Seetha Dayakar Reddy (born 27 October 1961) is an Indian politician from Andhra Pradesh. She was a former member of the Andhra Pradesh Legislative Assembly from Devarkadra Assembly constituency in Mahbubnagar district which is now in Telangana state. She won the 2009 Andhra Pradesh Legislative Assembly election representing Telugu Desam Party.

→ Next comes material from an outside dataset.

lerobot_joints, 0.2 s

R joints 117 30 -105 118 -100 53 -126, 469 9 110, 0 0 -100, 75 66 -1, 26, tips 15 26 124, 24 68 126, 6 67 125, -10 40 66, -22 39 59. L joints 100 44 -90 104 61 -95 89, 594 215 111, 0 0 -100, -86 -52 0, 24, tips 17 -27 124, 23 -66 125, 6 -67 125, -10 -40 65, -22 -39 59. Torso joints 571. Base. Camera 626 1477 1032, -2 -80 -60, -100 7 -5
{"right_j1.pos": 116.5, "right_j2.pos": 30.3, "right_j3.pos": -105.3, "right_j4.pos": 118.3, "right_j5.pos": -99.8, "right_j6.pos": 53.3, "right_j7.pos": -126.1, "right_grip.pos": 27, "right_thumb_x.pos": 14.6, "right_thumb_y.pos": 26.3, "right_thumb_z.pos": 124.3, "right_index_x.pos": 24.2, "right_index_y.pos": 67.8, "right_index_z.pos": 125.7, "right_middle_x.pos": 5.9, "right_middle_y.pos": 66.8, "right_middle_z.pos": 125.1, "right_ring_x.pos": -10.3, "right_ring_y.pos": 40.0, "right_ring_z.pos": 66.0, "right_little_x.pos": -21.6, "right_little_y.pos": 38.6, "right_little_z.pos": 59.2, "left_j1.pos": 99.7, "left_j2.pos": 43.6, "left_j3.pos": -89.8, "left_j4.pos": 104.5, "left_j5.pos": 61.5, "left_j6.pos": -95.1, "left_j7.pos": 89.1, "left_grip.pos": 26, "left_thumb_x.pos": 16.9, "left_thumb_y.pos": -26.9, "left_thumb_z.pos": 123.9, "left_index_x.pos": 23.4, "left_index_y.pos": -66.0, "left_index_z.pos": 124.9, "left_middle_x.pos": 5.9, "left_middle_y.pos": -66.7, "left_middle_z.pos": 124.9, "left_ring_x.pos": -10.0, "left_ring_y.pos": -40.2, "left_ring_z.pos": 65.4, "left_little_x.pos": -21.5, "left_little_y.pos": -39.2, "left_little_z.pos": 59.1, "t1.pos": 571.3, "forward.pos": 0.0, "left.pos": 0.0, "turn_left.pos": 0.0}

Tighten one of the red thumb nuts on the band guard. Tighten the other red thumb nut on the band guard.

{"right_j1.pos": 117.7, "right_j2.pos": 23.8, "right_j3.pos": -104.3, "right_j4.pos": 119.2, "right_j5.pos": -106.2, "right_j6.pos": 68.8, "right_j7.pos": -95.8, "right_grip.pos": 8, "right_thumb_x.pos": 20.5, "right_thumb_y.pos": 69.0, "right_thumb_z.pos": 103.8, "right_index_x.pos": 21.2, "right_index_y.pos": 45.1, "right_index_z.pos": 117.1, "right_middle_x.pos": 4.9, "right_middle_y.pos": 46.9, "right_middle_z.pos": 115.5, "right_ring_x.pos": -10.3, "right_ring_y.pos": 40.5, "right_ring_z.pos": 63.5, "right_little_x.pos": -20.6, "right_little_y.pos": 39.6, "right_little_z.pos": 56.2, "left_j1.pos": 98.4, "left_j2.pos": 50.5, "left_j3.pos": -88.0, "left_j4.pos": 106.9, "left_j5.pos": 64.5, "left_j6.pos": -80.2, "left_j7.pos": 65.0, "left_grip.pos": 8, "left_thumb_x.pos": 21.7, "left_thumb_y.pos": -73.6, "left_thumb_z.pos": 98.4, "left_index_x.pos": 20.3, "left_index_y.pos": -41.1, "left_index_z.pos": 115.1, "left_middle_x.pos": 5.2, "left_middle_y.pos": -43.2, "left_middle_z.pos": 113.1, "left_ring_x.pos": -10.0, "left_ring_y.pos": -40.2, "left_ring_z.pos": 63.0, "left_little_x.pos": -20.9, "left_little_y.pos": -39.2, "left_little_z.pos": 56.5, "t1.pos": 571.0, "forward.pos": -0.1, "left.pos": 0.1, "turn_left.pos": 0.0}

== Early life and education ==
Reddy is from Devarkadra, Mahbubnagar district, Telangana. She married Dayakar Reddy, former MLA in Andhra Pradesh Legislative Assembly, who died in September 2023. She studied her intermediate at R.B.V.R.R. Women's College in 1978 and later did her BA at R.B.V.R.R. Women's College in 1982. She did her MA at Osmania University, Hyderabad in 1984.

== Career ==
Reddy won from Devarkadra Assembly constituency representing the Telugu Desam Party in the 2009 Andhra Pradesh Legislative Assembly election. She polled 58.576 votes and defeated her nearest rival, Swarna Sudhakar of the Indian National Congress, by a margin of 19,036 votes.

In September 2023, she joined the Indian National Congress party. In April 2025, she was appointed as the Chairperson of the Telangana State Commission for the Protection of Child Rights.